It can be so hard balancing the desire to have your kids eat the best of the best food with their picky eating and our busy schedules. I am a firm believer that diet plays a huge role in the way our kids act, grow and perform in school. It is one sure way we can help our kids grow to their full potential and ensure they get a great, healthy start at life.
I totally get that kids may not be as on-board with a healthy diet as we hope, but there are some foods that are just not even almost good for our kids. Sure, there is no harm in moderation — having the unhealthy foods is fine once in a while, but they should not be a staple in your family’s diet. Last week I shared the super foods our kids should be eating now to provide the best bang for our buck. The other side of that coin is getting our kids to eat foods they enjoy — that are also healthy for them.
Usually with just a little bit more time, a few extra ingredients, and swapping out some things here and there, there are ways we can keep our kids happy and interested in their food, helping to foster a healthy diet and healthy eating habits.
Click to view the 12 foods your kids need to stop eating now & their 12 healthier alternatives.
1. Frozen Waffles
Frozen waffles hold little to no nutrients for breakfast. They’re usually high in sugar and low in fiber; there is no way that will get your kid to lunchtime.
Healthier Choice: A generous bowl of oatmeal will provide more long-lasting energy.
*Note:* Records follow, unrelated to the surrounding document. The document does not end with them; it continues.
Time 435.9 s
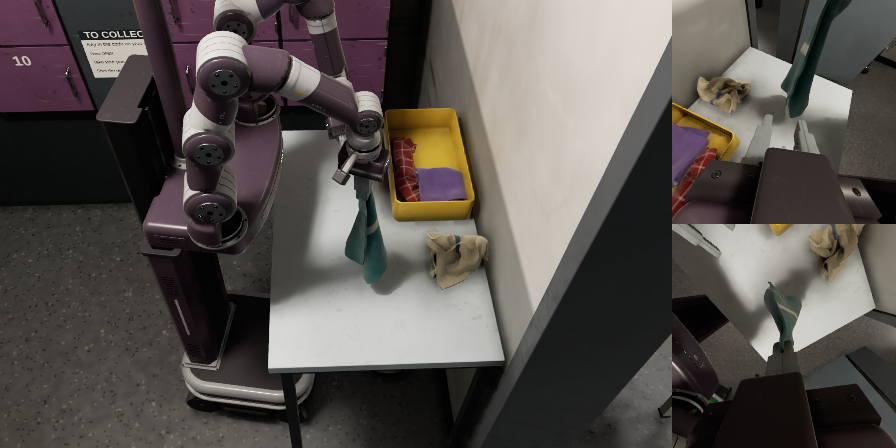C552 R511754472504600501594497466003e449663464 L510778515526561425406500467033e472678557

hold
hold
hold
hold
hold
Add berries for a sweet touch!
Try Farro Oatmeal!
2. French Fries
Kids love their french fries and they are okay in moderation. Since they’re typically high in fat and sodium, it’s not a dish your kids should be over-indulging in.
Healthier Choice: Sweet potato fries are just as tasty (if not more so!), but they offer way more nutrients, and are even more healthy if you bake them.
Try Oven Baked Sweet Potato Fries
Soda will be a quick way to get your child a trip to the dentist, since they’ll basically be drinking sugar. Filled with calories that provide no nutrients, kids should steer clear of all sodas.
Healthier Choice: If your child is looking for something sweet, try coconut water. It’s filled with nutrients!
4. Sugary Breakfast Cereal
Kids love the sugar breakfast cereal and who can blame them? It’s colorful and tasty, but that really means it’s filled with empty calories and food coloring.
Healthier Choice: Eggs are a versatile breakfast and will provide a long-lasting protein burst for your kids.
Try Sweet Potato Breakfast Bites.
5. Canned Soup
There is nothing more simple then opening a can of soup, heating, and serving. Unfortunately, they are often filled with sodium and that can lead to early health issues.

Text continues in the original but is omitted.